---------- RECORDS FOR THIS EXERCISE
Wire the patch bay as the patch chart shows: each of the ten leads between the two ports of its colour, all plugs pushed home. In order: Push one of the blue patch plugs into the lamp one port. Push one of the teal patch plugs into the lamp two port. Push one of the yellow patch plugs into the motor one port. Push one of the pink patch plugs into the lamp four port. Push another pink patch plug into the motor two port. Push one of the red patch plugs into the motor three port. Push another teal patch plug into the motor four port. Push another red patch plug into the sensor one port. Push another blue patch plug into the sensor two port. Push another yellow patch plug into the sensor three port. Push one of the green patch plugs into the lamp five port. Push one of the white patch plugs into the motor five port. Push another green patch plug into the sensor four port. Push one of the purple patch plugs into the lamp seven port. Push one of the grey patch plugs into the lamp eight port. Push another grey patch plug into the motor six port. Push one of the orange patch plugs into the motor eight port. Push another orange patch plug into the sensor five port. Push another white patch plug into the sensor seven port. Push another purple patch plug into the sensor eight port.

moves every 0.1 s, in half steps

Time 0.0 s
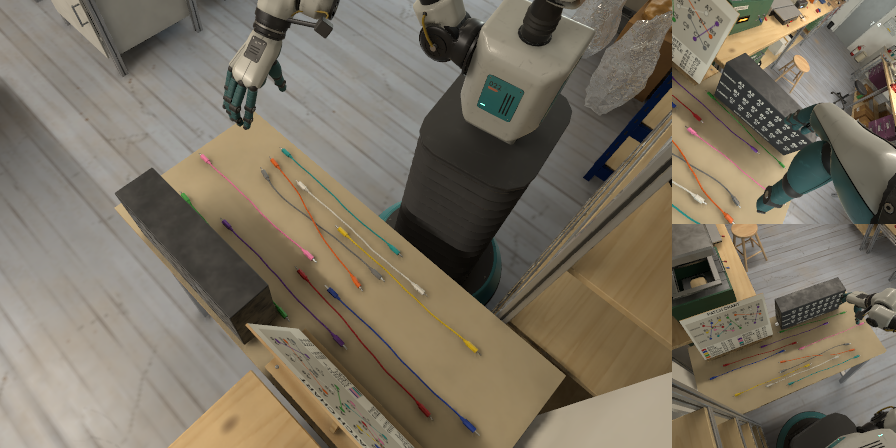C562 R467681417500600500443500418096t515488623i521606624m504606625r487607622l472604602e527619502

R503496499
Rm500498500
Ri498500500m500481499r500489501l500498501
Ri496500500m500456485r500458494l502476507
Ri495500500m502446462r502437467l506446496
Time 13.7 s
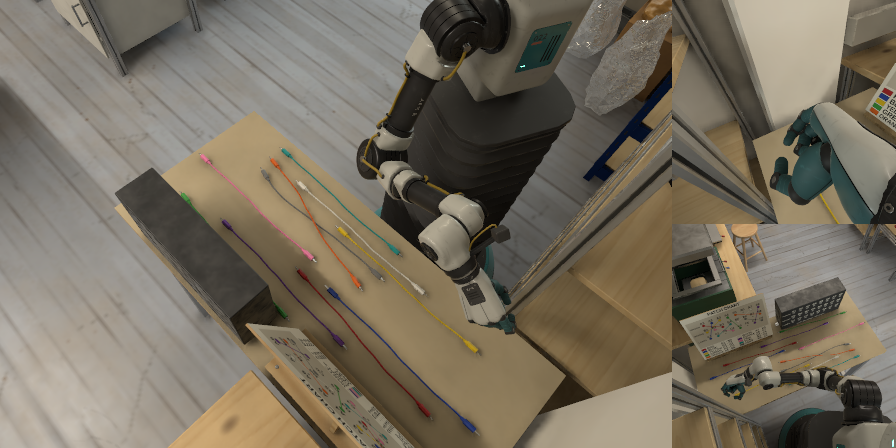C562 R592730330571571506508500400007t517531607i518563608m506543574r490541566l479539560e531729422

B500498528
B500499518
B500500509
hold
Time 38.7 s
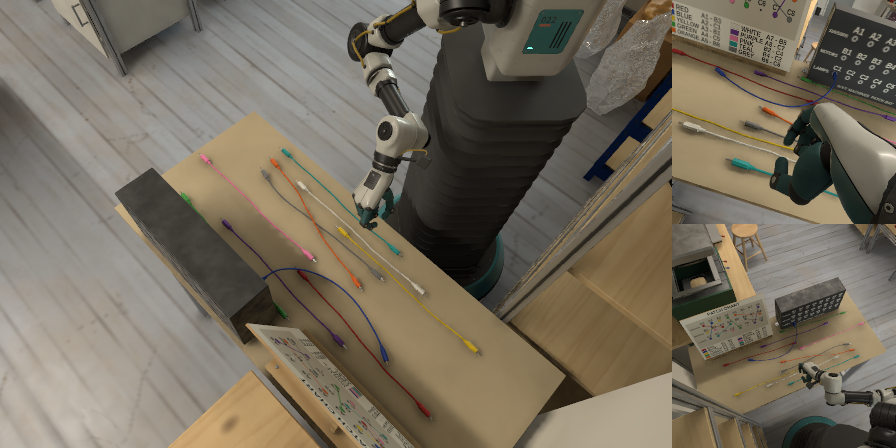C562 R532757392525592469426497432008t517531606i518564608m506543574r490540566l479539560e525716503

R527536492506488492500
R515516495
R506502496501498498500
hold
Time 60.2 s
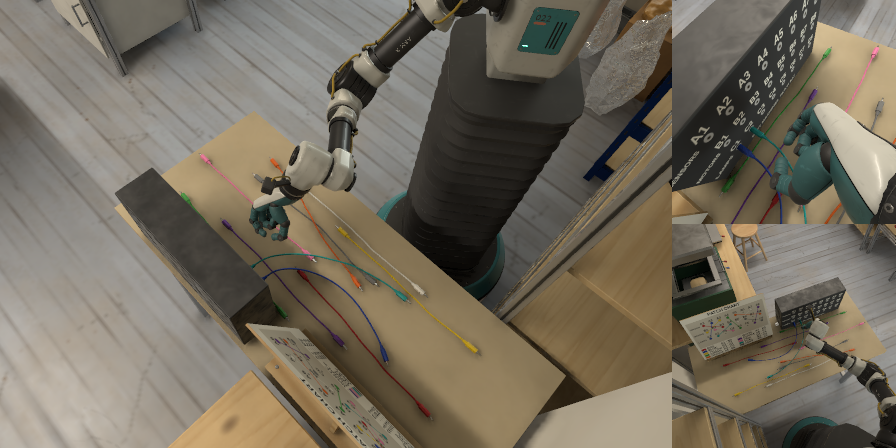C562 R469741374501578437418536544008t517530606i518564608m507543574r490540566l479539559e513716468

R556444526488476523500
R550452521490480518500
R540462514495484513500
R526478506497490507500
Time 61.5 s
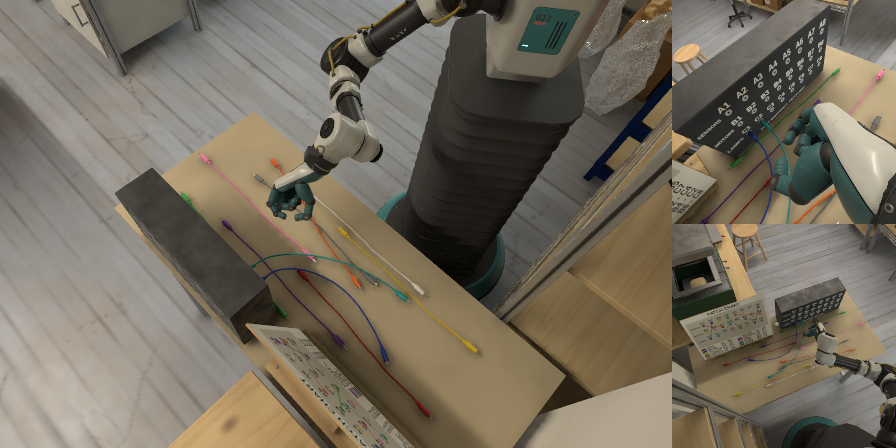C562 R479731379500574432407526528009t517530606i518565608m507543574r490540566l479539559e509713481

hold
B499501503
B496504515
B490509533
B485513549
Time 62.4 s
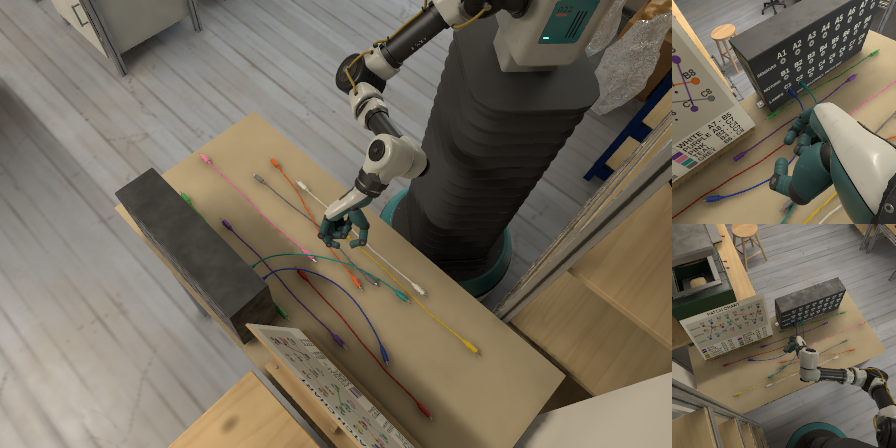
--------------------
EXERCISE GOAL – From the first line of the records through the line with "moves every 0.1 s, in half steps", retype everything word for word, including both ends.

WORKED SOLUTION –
Wire the patch bay as the patch chart shows: each of the ten leads between the two ports of its colour, all plugs pushed home. In order: Push one of the blue patch plugs into the lamp one port. Push one of the teal patch plugs into the lamp two port. Push one of the yellow patch plugs into the motor one port. Push one of the pink patch plugs into the lamp four port. Push another pink patch plug into the motor two port. Push one of the red patch plugs into the motor three port. Push another teal patch plug into the motor four port. Push another red patch plug into the sensor one port. Push another blue patch plug into the sensor two port. Push another yellow patch plug into the sensor three port. Push one of the green patch plugs into the lamp five port. Push one of the white patch plugs into the motor five port. Push another green patch plug into the sensor four port. Push one of the purple patch plugs into the lamp seven port. Push one of the grey patch plugs into the lamp eight port. Push another grey patch plug into the motor six port. Push one of the orange patch plugs into the motor eight port. Push another orange patch plug into the sensor five port. Push another white patch plug into the sensor seven port. Push another purple patch plug into the sensor eight port.

moves every 0.1 s, in half steps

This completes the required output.